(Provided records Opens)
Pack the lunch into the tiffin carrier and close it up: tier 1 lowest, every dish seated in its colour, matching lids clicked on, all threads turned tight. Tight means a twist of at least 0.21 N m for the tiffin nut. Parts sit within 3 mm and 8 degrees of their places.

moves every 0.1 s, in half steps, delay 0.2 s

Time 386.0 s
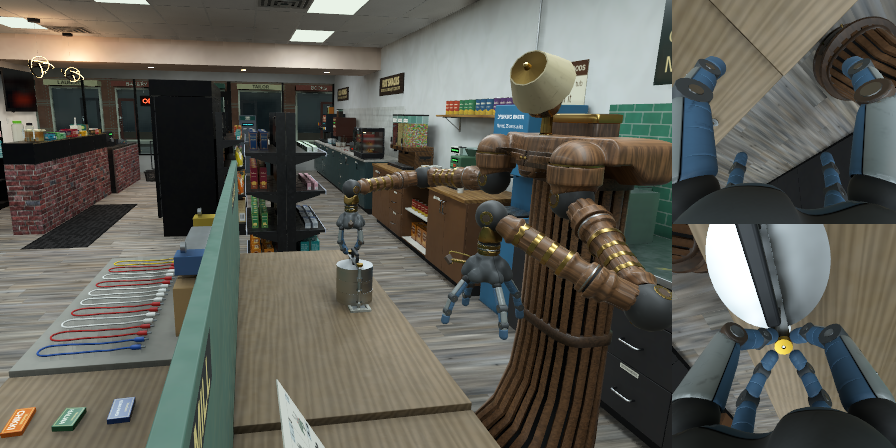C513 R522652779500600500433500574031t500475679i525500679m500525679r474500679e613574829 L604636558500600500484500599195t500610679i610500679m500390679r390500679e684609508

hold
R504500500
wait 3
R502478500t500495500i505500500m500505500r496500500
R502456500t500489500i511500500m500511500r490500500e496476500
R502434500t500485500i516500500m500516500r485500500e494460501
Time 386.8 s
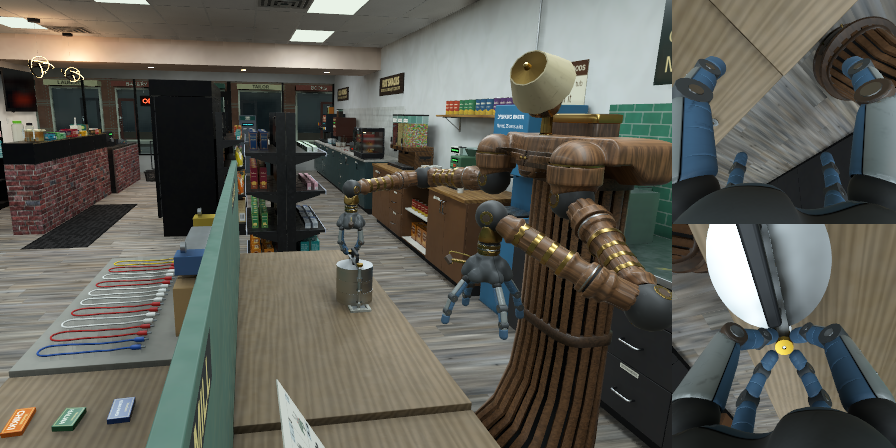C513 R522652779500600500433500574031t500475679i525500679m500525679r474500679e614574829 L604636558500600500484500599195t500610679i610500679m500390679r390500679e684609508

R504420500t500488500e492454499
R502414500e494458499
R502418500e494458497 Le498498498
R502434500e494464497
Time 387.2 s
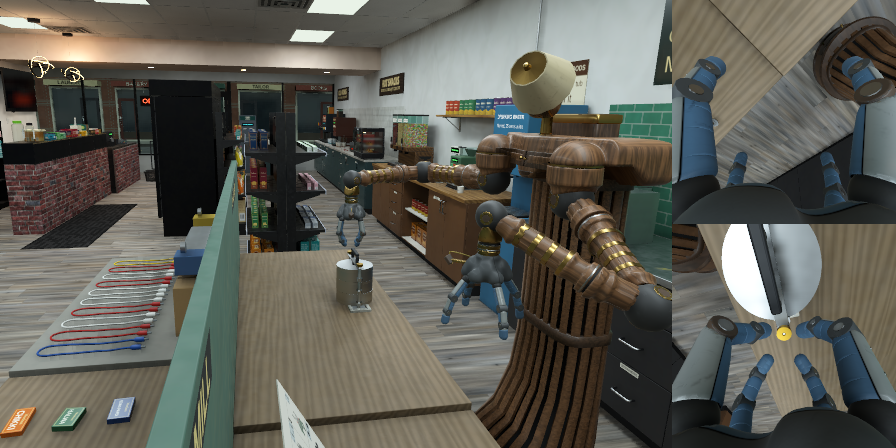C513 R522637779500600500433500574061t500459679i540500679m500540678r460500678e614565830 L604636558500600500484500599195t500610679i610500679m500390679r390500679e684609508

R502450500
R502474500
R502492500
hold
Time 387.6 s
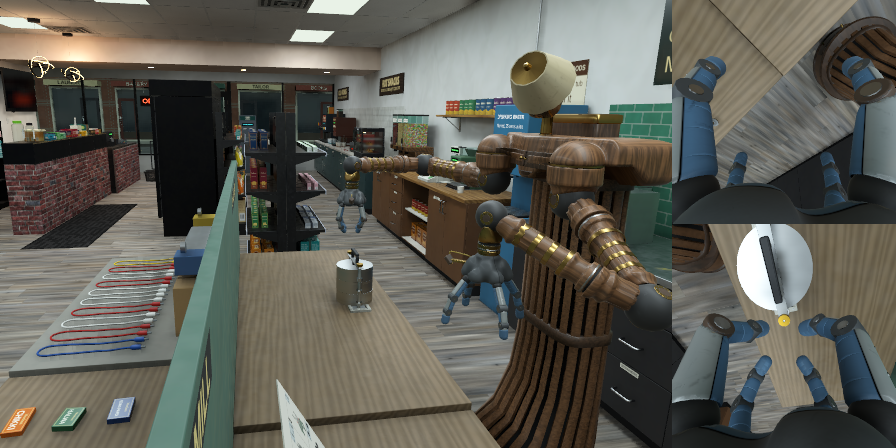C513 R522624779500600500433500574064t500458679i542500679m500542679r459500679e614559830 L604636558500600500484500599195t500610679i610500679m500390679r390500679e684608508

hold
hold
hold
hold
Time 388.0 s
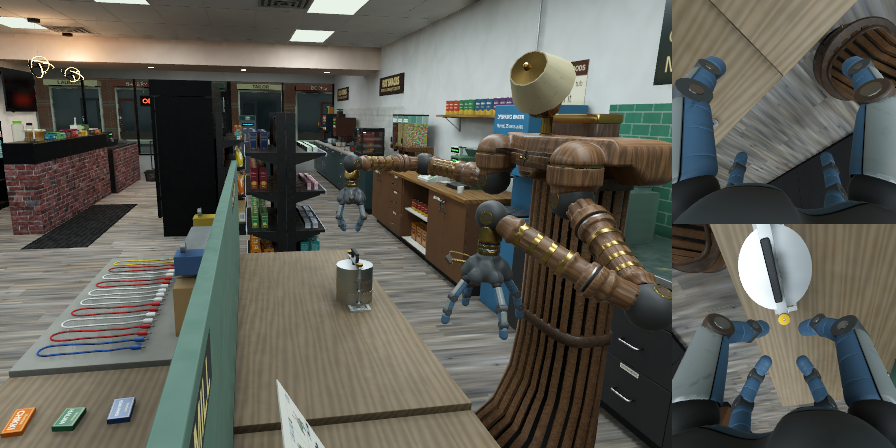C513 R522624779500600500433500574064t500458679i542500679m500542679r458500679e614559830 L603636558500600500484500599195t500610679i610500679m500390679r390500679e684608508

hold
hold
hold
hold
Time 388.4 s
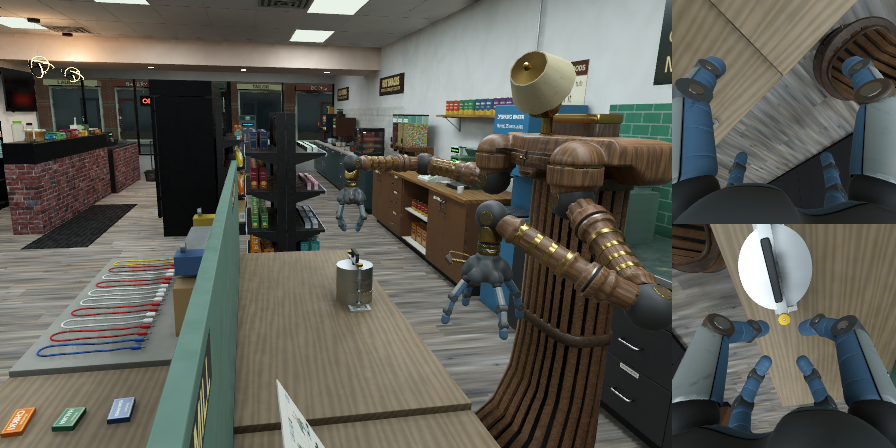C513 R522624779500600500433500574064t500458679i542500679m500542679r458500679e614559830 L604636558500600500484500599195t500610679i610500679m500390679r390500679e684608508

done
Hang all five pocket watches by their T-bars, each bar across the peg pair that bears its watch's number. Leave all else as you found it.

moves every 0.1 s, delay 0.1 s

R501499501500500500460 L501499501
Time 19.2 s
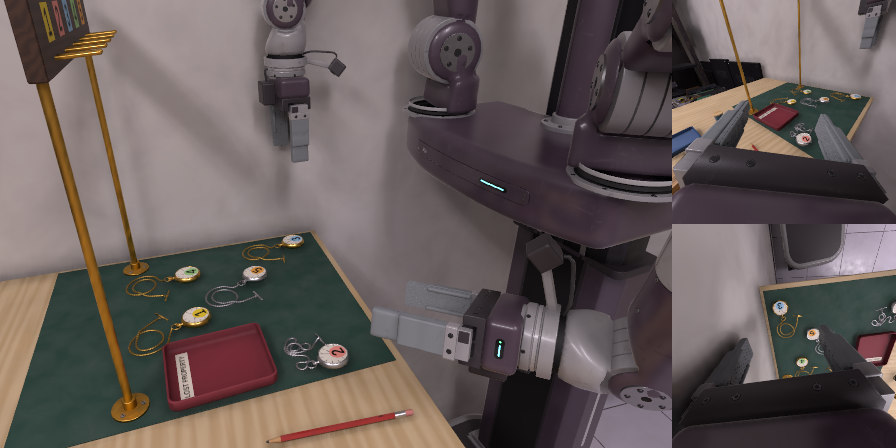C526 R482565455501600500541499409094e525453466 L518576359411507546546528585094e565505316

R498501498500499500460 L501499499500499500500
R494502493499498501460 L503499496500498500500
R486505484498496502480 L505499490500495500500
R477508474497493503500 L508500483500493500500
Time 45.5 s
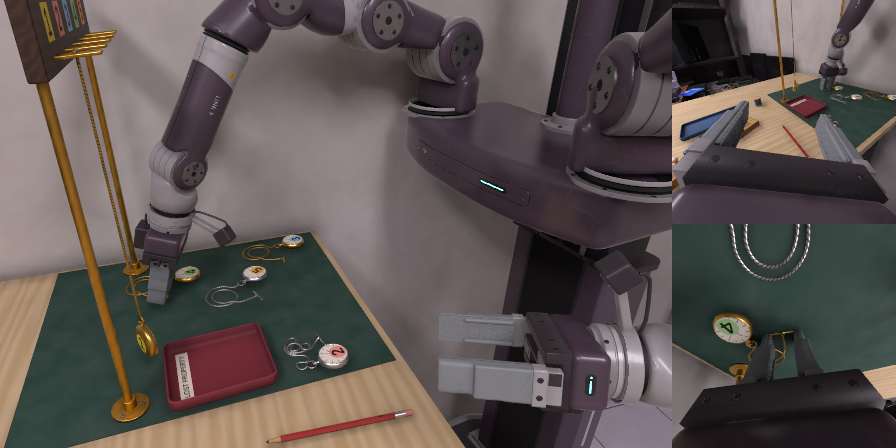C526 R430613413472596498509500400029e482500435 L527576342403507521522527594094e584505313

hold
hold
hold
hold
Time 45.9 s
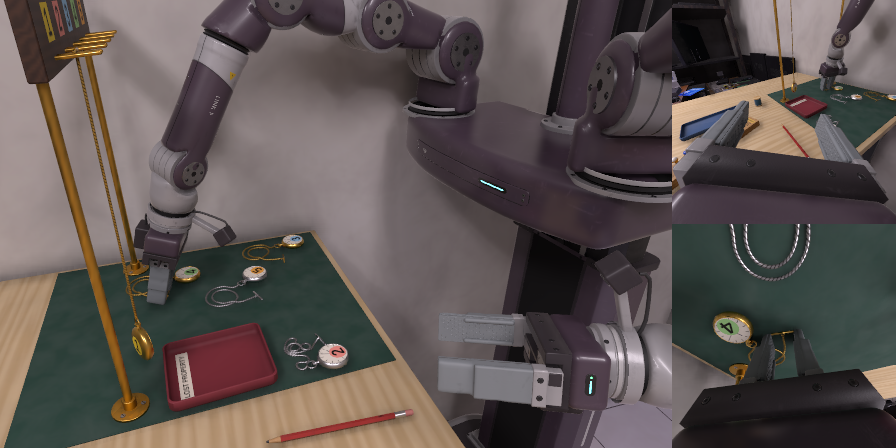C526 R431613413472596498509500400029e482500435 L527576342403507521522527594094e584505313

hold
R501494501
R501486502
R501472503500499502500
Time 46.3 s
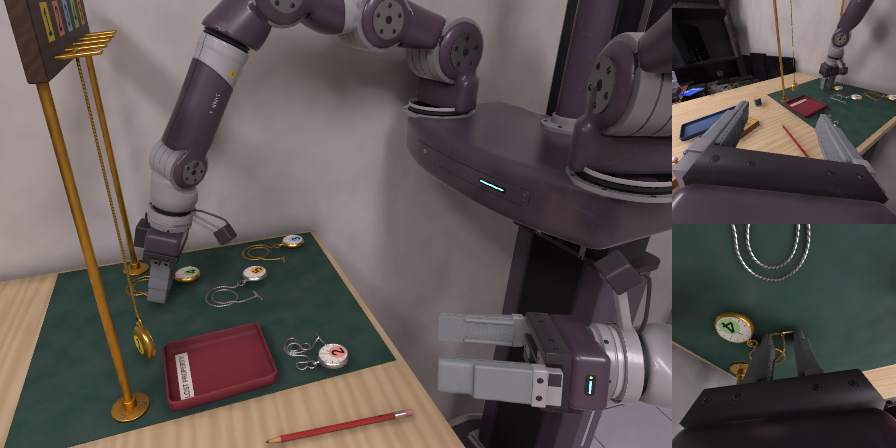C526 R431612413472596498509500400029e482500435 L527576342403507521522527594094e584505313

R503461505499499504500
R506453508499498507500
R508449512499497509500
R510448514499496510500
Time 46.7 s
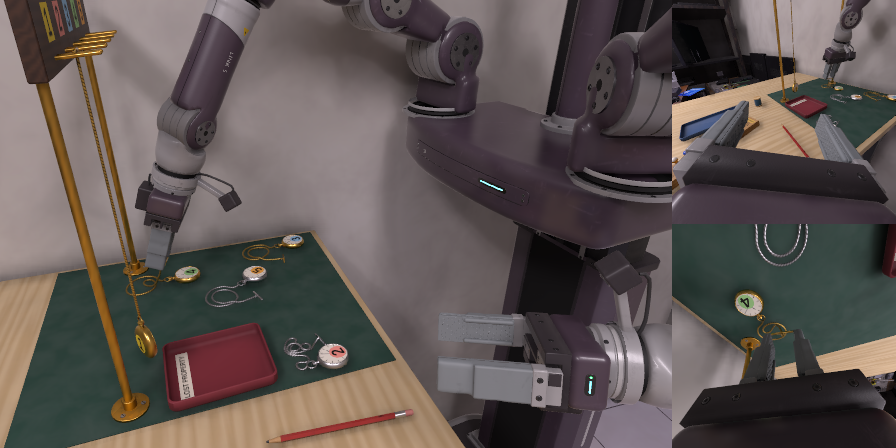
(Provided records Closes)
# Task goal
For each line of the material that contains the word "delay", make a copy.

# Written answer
moves every 0.1 s, in half steps, delay 0.2 s
moves every 0.1 s, delay 0.1 s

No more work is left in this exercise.